Seguindo a orientação de ficar em quarentena, Alexandre Cardoso, o pai do menino, diz que o tratamento com psicólogo, fisioterapeuta e home care, ganhou novos cuidados. “Precisamos passar um pente fino em todos os profissionais que precisam vir aqui em casa”, diz Alexandre em relação aos cuidados, que precisam ser redobrados, para que ninguém da casa pegue o vírus.

Alexandre conta ainda que todo mês a Enel segue depositando um dinheiro para ser usado no tratamento de Adrian e para custear os medicamentos que são caros. No começo do ano a família passou por momentos delicados, quando a concessionária tentou suspender a ajuda. Na ocasião, o jornal O SÃO GONÇALO apurou a situação e no mesmo dia em que a matéria foi publicada fazendo a denúncia, a família conseguiu de volta a ajuda.
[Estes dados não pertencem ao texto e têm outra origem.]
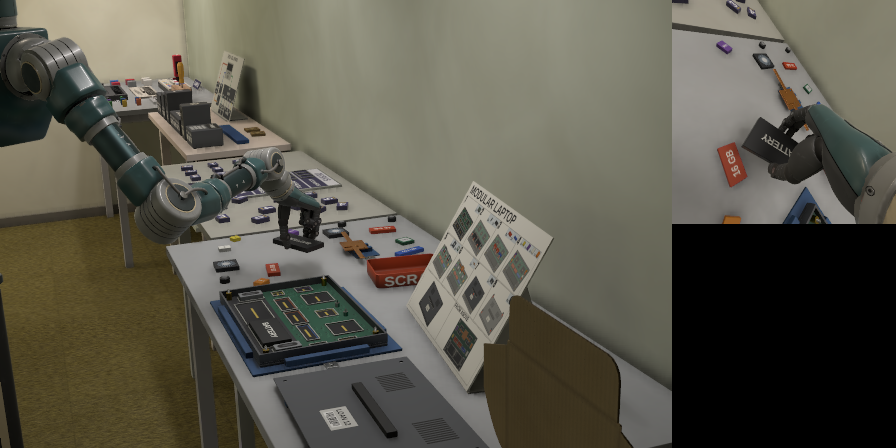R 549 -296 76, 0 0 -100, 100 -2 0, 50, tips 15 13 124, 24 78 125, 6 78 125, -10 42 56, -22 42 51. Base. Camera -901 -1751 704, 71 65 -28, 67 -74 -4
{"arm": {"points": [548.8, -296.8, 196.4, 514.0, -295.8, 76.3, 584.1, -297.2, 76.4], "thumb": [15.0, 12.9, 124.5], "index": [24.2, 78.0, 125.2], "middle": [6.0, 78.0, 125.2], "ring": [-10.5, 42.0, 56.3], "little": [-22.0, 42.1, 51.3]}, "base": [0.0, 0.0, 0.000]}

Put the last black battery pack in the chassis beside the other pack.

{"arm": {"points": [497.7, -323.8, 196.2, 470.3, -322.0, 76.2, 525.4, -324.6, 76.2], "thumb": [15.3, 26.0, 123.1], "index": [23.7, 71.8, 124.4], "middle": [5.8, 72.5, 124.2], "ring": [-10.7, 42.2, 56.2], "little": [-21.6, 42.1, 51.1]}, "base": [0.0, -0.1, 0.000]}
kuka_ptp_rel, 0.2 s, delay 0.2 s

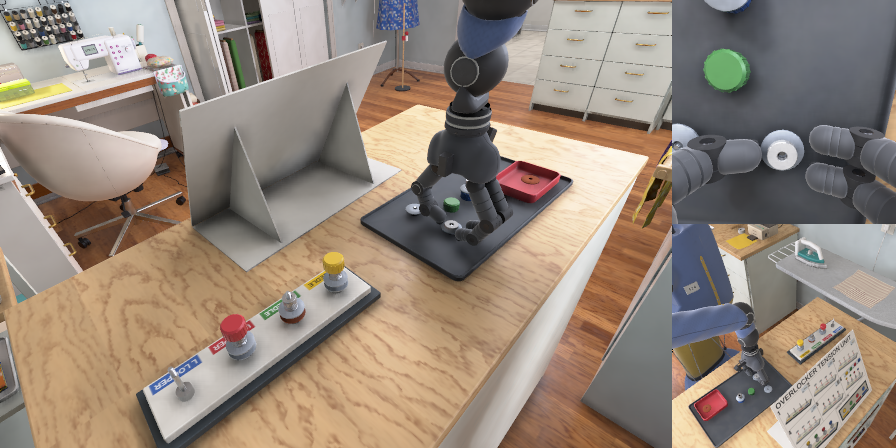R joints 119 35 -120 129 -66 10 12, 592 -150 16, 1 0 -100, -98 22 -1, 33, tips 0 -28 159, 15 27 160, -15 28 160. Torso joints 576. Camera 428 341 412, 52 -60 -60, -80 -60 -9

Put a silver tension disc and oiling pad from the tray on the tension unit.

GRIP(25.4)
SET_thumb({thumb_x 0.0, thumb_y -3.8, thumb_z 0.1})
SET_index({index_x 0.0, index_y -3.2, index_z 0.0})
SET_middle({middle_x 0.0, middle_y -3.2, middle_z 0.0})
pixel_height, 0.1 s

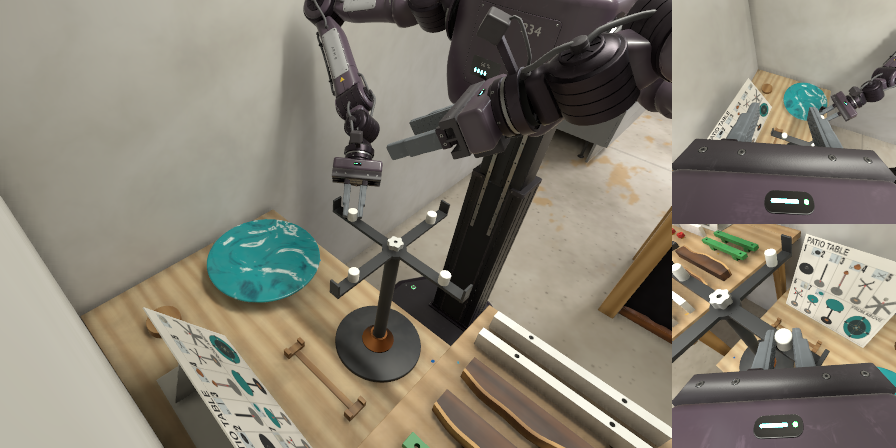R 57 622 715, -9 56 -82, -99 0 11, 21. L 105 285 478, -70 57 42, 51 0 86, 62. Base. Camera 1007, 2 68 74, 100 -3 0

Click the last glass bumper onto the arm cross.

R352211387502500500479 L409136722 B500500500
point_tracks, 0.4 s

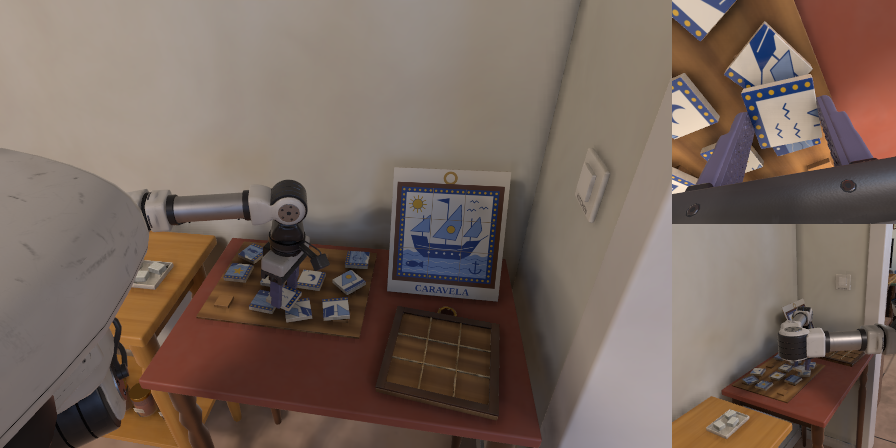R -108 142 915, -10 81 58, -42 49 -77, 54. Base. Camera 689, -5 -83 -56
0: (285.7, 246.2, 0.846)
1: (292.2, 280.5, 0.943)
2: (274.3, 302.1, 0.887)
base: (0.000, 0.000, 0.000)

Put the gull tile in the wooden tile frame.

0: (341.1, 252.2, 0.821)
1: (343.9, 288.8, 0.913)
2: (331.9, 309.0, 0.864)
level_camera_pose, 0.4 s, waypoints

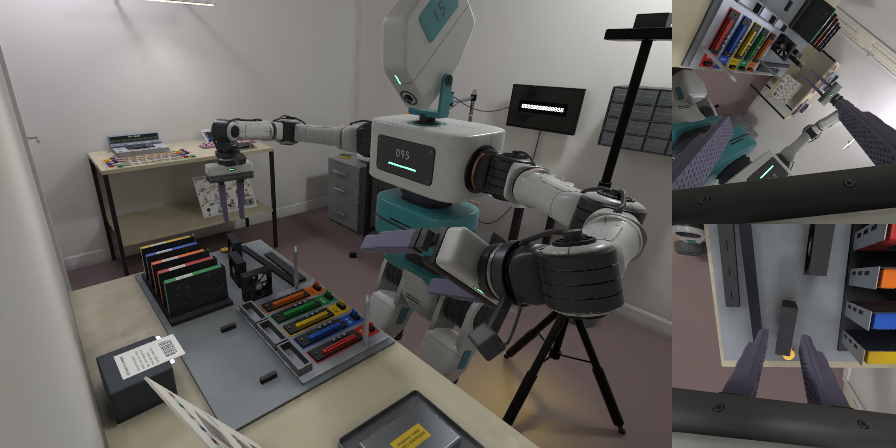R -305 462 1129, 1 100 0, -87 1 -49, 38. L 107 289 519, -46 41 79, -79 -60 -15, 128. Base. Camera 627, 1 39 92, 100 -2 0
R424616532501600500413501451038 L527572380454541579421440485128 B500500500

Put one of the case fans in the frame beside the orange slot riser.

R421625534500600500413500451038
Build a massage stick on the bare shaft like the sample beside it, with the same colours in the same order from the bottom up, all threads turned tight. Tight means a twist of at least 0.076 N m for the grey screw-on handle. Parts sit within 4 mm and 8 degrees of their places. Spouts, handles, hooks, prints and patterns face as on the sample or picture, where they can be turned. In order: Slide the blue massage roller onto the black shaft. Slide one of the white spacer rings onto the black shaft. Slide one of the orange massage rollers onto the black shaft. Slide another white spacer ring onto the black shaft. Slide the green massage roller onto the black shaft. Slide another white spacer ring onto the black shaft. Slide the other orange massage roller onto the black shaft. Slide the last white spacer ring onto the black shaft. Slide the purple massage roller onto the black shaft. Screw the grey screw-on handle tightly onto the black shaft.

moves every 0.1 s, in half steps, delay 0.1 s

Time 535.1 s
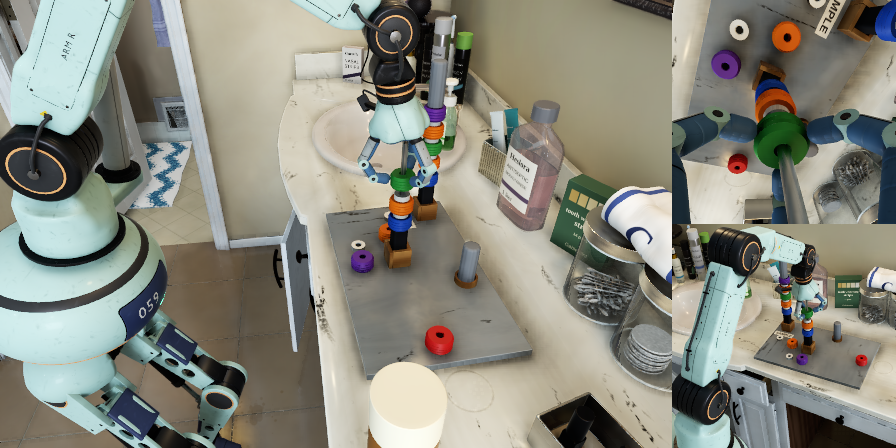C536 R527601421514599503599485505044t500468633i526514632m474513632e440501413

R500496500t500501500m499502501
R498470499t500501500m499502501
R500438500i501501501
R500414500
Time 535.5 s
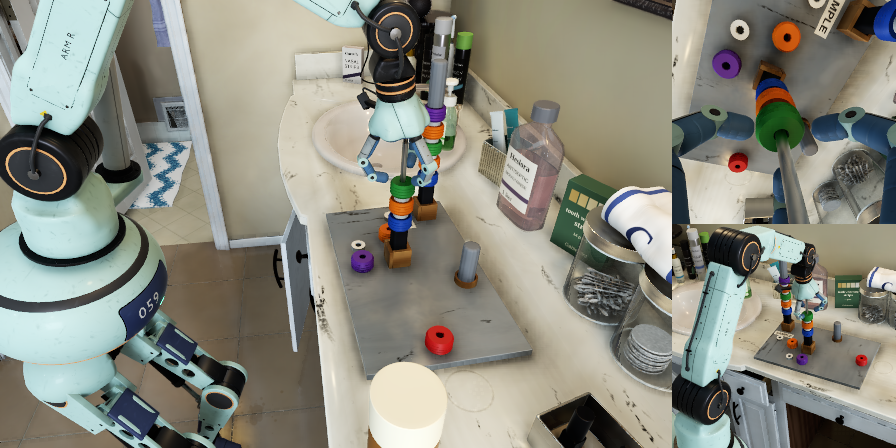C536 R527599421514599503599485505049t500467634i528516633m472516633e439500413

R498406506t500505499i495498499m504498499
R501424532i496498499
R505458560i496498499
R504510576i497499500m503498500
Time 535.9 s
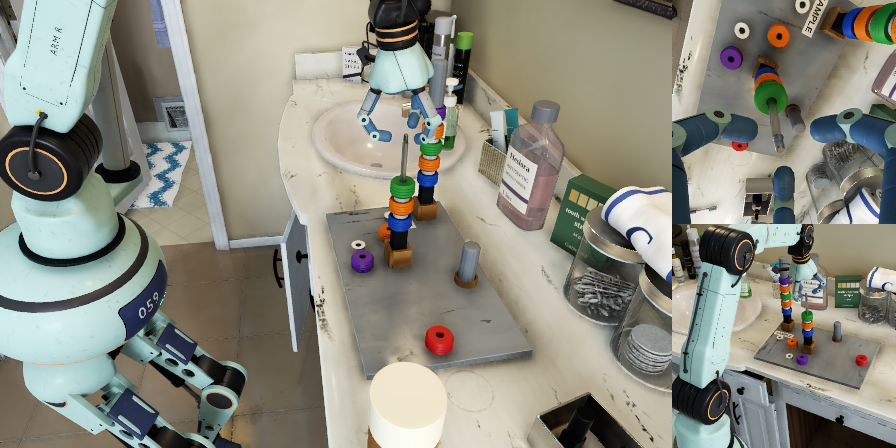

Depois da última visita do jornal, outras coisas mudaram, como por exemplo a instalação de um ar condicionado na sala da casa, para que Adrian possa frequentar o ambiente. Por causa das queimaduras, o menino precisava passar o dia todo dentro do quarto, único lugar que tinha o aparelho de ar. “Agora ele tem mais espaço pra fazer a fisioterapia e tem a casa todo para ficar circulando”, diz o pai.

Com o olhar para o futuro, Alexandre, que precisou largar o emprego para se dedicar à recuperação do filho, revela que seu objetivo é deixar Adrian preparado para o que está por vir. “Quero preparar Adrian pro futuro mais próximo, o qual ele terá que passar por mais cirurgias”, diz ele se referindo as constantes cirurgias que Adrian vai precisar se submeter por causa das queimaduras causadas pelo acidente.

“E só assim vou começar a pensar em voltar a trabalhar pra ter minha estrutura de volta, já que ficou abalada com esse acidente mas não desmoronou (a estrutura) pois ele está aqui comigo”, diz Alexandre se referindo ao filho.

Relembre o caso

Durante a forte ventania que atingiu São Gonçalo, no dia 29 de abril de 2019, o menino Adrian Cardozo da Silva, teve 60% do corpo queimado após ser eletrocutado, no bairro Almerinda.

De acordo com o pai da criança, o garoto estava no quintal de uma vizinha no bairro Almerinda quando foi atingido por um fio de alta tensão e foi socorrido por pessoas próximas. Ele precisou passar por algumas cirurgias e teve o braço direito amputado.